Peak US Asset Prices? Japanese Acquisitions Hit Record
Their buying binge in the US goes into the “Contrarian Indicators” category.
After eight phenomenal years of surging stock prices in the US, buyers are getting cold feet: Acquisitions targeting US companies dropped 15% so far this year, to $789 billion, according to Dealogic. In Japan, it’s worse: Acquisitions targeting Japanese companies have plunged 41% to $33.6 billion.
But despite the M&A downturn in both countries, there is one peculiar element that is booming: Japanese companies are acquiring US firms at record pace. This year’s 141 deals exceed the prior record for this time of the year by 18%.
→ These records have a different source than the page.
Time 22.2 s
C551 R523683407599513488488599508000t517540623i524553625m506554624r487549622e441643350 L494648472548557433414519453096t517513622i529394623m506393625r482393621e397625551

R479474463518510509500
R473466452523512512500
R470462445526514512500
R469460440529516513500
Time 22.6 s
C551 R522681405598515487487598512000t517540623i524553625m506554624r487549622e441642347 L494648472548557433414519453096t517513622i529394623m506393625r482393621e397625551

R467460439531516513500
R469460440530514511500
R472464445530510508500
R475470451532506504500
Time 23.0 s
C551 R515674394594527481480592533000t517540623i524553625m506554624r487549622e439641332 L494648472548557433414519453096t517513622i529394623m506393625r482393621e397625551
In a deal announced on August 24, SoftBank, a Japanese multinational telecommunications and Internet conglomerate that already owns some US jewels such as Sprint and has $135 billion in interest-bearing debt, invested $4.4 billion in US startup WeWork. The deal is rumored to value WeWork at $20 billion.
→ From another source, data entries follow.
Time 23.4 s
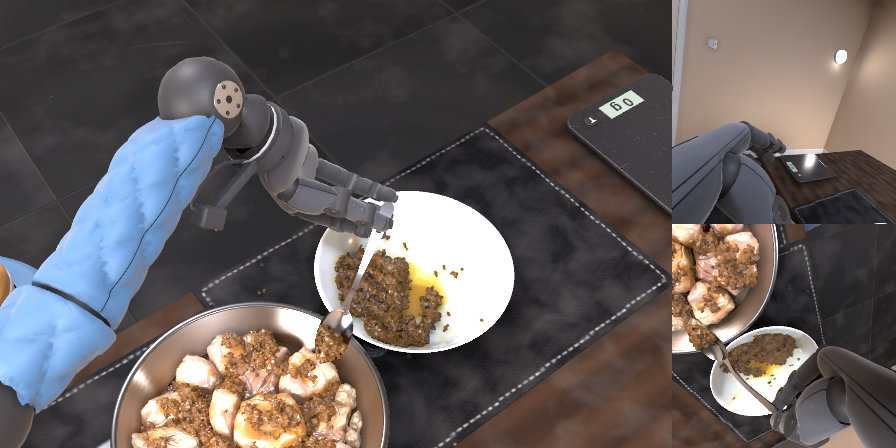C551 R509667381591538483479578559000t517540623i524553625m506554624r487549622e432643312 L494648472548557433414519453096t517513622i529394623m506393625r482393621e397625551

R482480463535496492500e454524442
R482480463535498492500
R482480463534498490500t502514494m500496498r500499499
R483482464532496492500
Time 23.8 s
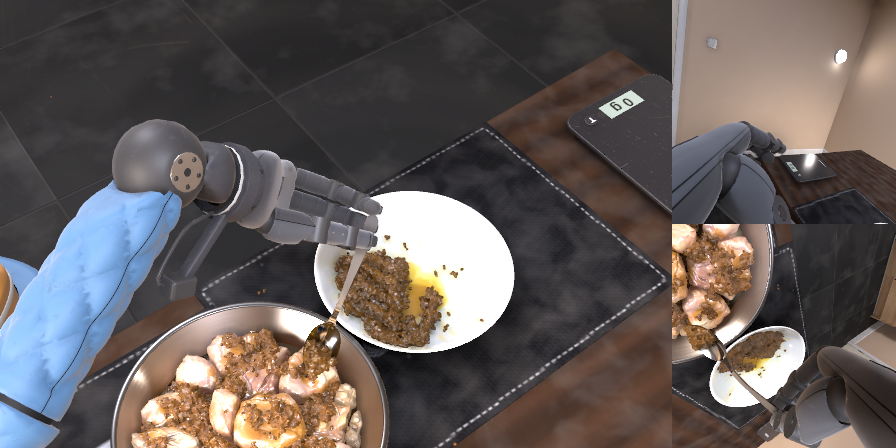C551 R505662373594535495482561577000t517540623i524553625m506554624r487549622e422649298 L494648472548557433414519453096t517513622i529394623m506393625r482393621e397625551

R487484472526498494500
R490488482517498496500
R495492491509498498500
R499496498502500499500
The deal, done via SoftBank’s Vision Fund, has two parts: $1.4 billion in funding to help WeWork expand in Asia (which includes the previously announced $500 million investment in WeWork China), and $3 billion in funding for WeWork’s parent company.
US commercial real estate – the sector WeWork is in – boomed for seven years straight and prices reached such highs that even the Fed is now consistently mentioning it as one of the big reasons for removing “accommodation” and unwinding QE. It’s worried about $4 trillion in debt that is collateralized by this inflated commercial real estate.
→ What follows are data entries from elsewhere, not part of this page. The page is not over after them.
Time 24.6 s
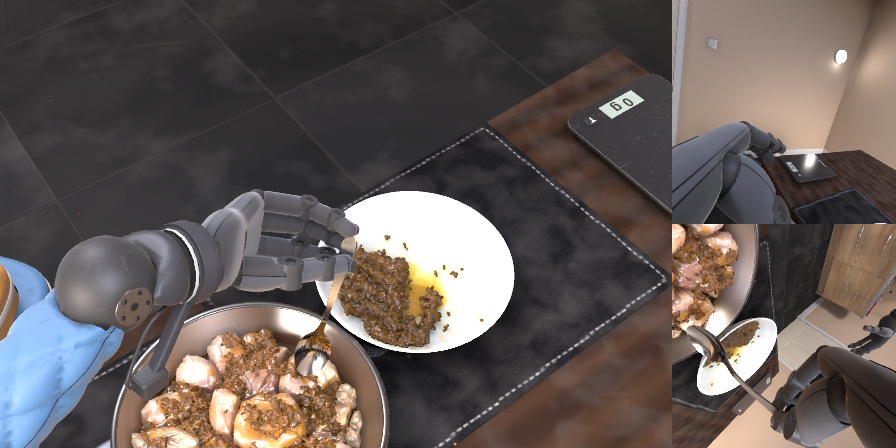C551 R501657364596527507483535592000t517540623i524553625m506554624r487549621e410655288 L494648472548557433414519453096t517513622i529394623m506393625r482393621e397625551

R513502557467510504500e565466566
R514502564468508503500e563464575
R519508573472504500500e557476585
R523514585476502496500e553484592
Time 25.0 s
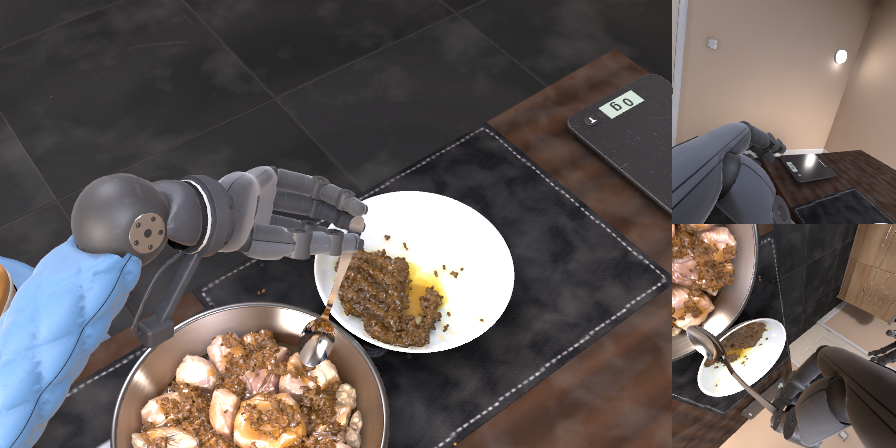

So just in the nick of time. According to Dealogic, SoftBank’s $4.4 billion deal is Japan’s largest outbound real estate deal on record.
SoftBank is all over the place. In June, it announced that it would take two robotics firms – Boston Dynamics and Schaft – off Alphabet’s hands, after Alphabet tried to unload them for a year. Terms of the deal were not disclosed.